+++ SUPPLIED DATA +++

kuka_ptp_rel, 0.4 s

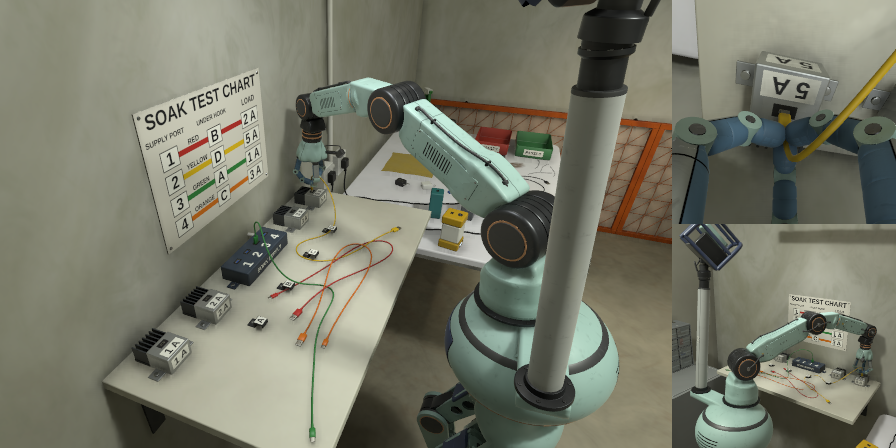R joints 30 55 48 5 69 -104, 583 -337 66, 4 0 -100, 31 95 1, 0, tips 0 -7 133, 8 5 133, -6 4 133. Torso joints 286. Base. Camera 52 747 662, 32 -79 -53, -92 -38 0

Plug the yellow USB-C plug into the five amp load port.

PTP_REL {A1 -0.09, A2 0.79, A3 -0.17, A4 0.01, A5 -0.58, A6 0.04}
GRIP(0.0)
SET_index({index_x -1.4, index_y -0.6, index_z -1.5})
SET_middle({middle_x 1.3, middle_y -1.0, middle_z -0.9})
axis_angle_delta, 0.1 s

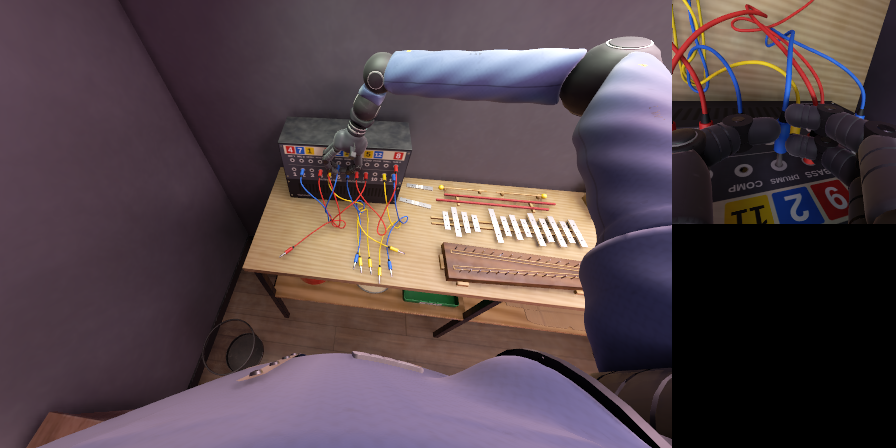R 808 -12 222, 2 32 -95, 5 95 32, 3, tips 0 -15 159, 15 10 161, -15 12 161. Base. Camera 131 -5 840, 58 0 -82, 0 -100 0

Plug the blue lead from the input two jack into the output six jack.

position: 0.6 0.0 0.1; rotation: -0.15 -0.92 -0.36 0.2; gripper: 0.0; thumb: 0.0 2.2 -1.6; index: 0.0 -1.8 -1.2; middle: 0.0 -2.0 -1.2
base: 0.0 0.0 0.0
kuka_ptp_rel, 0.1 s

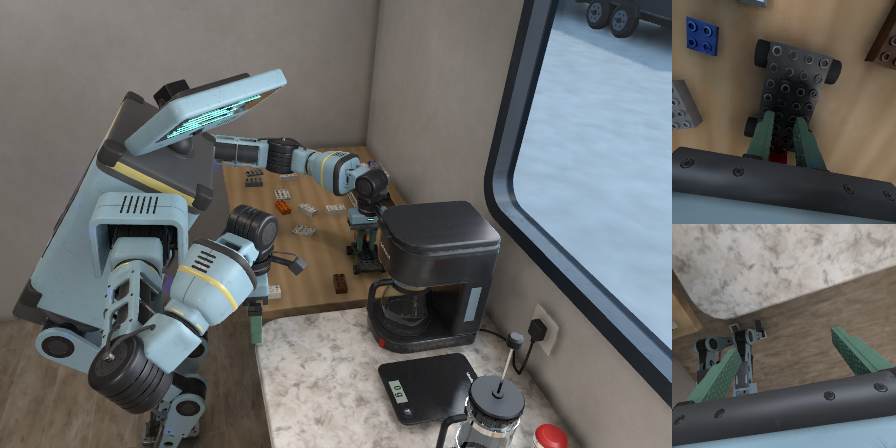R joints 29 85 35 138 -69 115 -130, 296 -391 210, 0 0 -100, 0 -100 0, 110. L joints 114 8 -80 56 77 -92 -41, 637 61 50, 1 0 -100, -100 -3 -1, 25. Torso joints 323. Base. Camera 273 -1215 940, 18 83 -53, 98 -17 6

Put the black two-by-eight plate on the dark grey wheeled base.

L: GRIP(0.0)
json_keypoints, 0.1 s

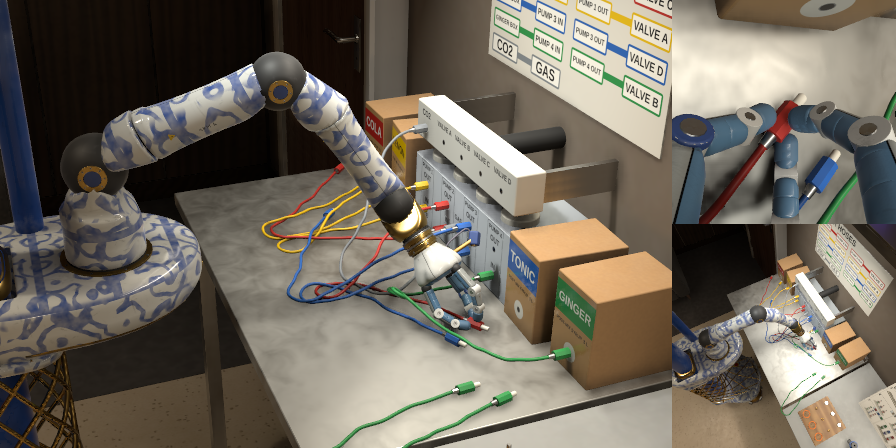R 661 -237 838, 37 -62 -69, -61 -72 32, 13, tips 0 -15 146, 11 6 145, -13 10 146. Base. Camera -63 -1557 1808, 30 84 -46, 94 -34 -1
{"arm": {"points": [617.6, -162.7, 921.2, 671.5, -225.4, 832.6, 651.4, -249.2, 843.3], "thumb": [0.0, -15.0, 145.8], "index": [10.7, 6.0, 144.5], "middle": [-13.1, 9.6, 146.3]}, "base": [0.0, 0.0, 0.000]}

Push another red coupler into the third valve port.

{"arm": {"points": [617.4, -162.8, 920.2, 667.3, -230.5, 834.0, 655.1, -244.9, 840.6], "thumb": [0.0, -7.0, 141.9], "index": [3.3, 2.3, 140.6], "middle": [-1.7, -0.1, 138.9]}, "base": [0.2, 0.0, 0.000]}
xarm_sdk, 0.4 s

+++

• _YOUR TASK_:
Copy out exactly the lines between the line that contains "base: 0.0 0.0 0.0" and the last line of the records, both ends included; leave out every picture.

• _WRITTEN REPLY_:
base: 0.0 0.0 0.0
kuka_ptp_rel, 0.1 s

R joints 29 85 35 138 -69 115 -130, 296 -391 210, 0 0 -100, 0 -100 0, 110. L joints 114 8 -80 56 77 -92 -41, 637 61 50, 1 0 -100, -100 -3 -1, 25. Torso joints 323. Base. Camera 273 -1215 940, 18 83 -53, 98 -17 6

Put the black two-by-eight plate on the dark grey wheeled base.

L: GRIP(0.0)
json_keypoints, 0.1 s

R 661 -237 838, 37 -62 -69, -61 -72 32, 13, tips 0 -15 146, 11 6 145, -13 10 146. Base. Camera -63 -1557 1808, 30 84 -46, 94 -34 -1
{"arm": {"points": [617.6, -162.7, 921.2, 671.5, -225.4, 832.6, 651.4, -249.2, 843.3], "thumb": [0.0, -15.0, 145.8], "index": [10.7, 6.0, 144.5], "middle": [-13.1, 9.6, 146.3]}, "base": [0.0, 0.0, 0.000]}

Push another red coupler into the third valve port.

{"arm": {"points": [617.4, -162.8, 920.2, 667.3, -230.5, 834.0, 655.1, -244.9, 840.6], "thumb": [0.0, -7.0, 141.9], "index": [3.3, 2.3, 140.6], "middle": [-1.7, -0.1, 138.9]}, "base": [0.2, 0.0, 0.000]}
xarm_sdk, 0.4 s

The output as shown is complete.